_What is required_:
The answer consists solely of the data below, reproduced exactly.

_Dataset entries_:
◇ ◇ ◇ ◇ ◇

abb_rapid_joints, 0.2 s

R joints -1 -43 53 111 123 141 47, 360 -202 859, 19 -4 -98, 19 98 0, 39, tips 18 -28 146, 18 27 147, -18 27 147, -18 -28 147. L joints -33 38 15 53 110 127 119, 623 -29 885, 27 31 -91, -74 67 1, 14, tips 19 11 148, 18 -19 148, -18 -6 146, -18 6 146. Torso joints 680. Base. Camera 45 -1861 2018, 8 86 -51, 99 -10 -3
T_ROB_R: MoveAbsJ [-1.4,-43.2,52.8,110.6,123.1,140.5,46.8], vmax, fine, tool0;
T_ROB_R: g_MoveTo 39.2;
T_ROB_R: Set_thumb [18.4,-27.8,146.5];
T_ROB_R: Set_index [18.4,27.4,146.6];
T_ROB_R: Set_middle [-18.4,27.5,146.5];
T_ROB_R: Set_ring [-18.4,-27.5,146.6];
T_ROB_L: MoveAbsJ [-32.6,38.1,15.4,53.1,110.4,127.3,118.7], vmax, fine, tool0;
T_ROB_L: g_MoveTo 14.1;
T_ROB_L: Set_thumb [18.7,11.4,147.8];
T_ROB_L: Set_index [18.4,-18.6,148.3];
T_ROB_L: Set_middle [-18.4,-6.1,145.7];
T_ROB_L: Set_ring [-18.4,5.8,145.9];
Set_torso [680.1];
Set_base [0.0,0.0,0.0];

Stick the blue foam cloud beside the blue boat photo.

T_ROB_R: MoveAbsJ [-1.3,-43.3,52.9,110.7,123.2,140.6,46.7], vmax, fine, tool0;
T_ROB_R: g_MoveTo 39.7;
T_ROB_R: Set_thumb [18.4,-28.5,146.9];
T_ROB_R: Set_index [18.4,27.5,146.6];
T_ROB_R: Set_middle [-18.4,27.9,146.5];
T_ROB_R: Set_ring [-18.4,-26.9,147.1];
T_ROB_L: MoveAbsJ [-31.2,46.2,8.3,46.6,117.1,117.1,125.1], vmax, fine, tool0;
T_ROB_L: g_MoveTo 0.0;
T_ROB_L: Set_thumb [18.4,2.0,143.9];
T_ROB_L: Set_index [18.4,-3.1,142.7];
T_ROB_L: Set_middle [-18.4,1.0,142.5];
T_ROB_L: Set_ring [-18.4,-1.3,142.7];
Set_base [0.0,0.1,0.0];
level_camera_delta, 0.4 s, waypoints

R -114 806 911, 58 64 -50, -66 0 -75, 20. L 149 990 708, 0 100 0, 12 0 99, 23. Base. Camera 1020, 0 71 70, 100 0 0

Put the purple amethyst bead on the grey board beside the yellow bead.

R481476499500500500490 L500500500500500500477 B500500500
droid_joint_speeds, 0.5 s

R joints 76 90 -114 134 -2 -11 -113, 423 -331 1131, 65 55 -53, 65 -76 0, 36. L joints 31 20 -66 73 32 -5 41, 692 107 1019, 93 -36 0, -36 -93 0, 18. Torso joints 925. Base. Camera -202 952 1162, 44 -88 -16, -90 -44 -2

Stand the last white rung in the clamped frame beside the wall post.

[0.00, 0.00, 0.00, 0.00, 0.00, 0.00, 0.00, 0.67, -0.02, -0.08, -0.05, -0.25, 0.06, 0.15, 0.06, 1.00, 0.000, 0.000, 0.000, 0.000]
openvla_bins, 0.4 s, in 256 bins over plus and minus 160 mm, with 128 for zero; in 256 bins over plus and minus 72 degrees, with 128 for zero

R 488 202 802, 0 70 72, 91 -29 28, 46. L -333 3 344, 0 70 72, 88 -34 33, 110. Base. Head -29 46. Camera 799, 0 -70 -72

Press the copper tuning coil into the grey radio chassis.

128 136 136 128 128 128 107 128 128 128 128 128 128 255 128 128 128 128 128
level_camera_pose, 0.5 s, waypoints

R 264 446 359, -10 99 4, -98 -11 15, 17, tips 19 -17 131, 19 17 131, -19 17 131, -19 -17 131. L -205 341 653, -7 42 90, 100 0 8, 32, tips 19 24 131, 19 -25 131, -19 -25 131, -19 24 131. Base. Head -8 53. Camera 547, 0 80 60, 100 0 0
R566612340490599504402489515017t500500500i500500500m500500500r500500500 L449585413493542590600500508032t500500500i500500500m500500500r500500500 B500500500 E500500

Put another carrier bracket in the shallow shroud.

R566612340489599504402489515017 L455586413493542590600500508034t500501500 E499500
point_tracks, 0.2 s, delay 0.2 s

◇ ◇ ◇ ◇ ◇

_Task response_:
abb_rapid_joints, 0.2 s

R joints -1 -43 53 111 123 141 47, 360 -202 859, 19 -4 -98, 19 98 0, 39, tips 18 -28 146, 18 27 147, -18 27 147, -18 -28 147. L joints -33 38 15 53 110 127 119, 623 -29 885, 27 31 -91, -74 67 1, 14, tips 19 11 148, 18 -19 148, -18 -6 146, -18 6 146. Torso joints 680. Base. Camera 45 -1861 2018, 8 86 -51, 99 -10 -3
T_ROB_R: MoveAbsJ [-1.4,-43.2,52.8,110.6,123.1,140.5,46.8], vmax, fine, tool0;
T_ROB_R: g_MoveTo 39.2;
T_ROB_R: Set_thumb [18.4,-27.8,146.5];
T_ROB_R: Set_index [18.4,27.4,146.6];
T_ROB_R: Set_middle [-18.4,27.5,146.5];
T_ROB_R: Set_ring [-18.4,-27.5,146.6];
T_ROB_L: MoveAbsJ [-32.6,38.1,15.4,53.1,110.4,127.3,118.7], vmax, fine, tool0;
T_ROB_L: g_MoveTo 14.1;
T_ROB_L: Set_thumb [18.7,11.4,147.8];
T_ROB_L: Set_index [18.4,-18.6,148.3];
T_ROB_L: Set_middle [-18.4,-6.1,145.7];
T_ROB_L: Set_ring [-18.4,5.8,145.9];
Set_torso [680.1];
Set_base [0.0,0.0,0.0];

Stick the blue foam cloud beside the blue boat photo.

T_ROB_R: MoveAbsJ [-1.3,-43.3,52.9,110.7,123.2,140.6,46.7], vmax, fine, tool0;
T_ROB_R: g_MoveTo 39.7;
T_ROB_R: Set_thumb [18.4,-28.5,146.9];
T_ROB_R: Set_index [18.4,27.5,146.6];
T_ROB_R: Set_middle [-18.4,27.9,146.5];
T_ROB_R: Set_ring [-18.4,-26.9,147.1];
T_ROB_L: MoveAbsJ [-31.2,46.2,8.3,46.6,117.1,117.1,125.1], vmax, fine, tool0;
T_ROB_L: g_MoveTo 0.0;
T_ROB_L: Set_thumb [18.4,2.0,143.9];
T_ROB_L: Set_index [18.4,-3.1,142.7];
T_ROB_L: Set_middle [-18.4,1.0,142.5];
T_ROB_L: Set_ring [-18.4,-1.3,142.7];
Set_base [0.0,0.1,0.0];
level_camera_delta, 0.4 s, waypoints

R -114 806 911, 58 64 -50, -66 0 -75, 20. L 149 990 708, 0 100 0, 12 0 99, 23. Base. Camera 1020, 0 71 70, 100 0 0

Put the purple amethyst bead on the grey board beside the yellow bead.

R481476499500500500490 L500500500500500500477 B500500500
droid_joint_speeds, 0.5 s

R joints 76 90 -114 134 -2 -11 -113, 423 -331 1131, 65 55 -53, 65 -76 0, 36. L joints 31 20 -66 73 32 -5 41, 692 107 1019, 93 -36 0, -36 -93 0, 18. Torso joints 925. Base. Camera -202 952 1162, 44 -88 -16, -90 -44 -2

Stand the last white rung in the clamped frame beside the wall post.

[0.00, 0.00, 0.00, 0.00, 0.00, 0.00, 0.00, 0.67, -0.02, -0.08, -0.05, -0.25, 0.06, 0.15, 0.06, 1.00, 0.000, 0.000, 0.000, 0.000]
openvla_bins, 0.4 s, in 256 bins over plus and minus 160 mm, with 128 for zero; in 256 bins over plus and minus 72 degrees, with 128 for zero

R 488 202 802, 0 70 72, 91 -29 28, 46. L -333 3 344, 0 70 72, 88 -34 33, 110. Base. Head -29 46. Camera 799, 0 -70 -72

Press the copper tuning coil into the grey radio chassis.

128 136 136 128 128 128 107 128 128 128 128 128 128 255 128 128 128 128 128
level_camera_pose, 0.5 s, waypoints

R 264 446 359, -10 99 4, -98 -11 15, 17, tips 19 -17 131, 19 17 131, -19 17 131, -19 -17 131. L -205 341 653, -7 42 90, 100 0 8, 32, tips 19 24 131, 19 -25 131, -19 -25 131, -19 24 131. Base. Head -8 53. Camera 547, 0 80 60, 100 0 0
R566612340490599504402489515017t500500500i500500500m500500500r500500500 L449585413493542590600500508032t500500500i500500500m500500500r500500500 B500500500 E500500

Put another carrier bracket in the shallow shroud.

R566612340489599504402489515017 L455586413493542590600500508034t500501500 E499500
point_tracks, 0.2 s, delay 0.2 s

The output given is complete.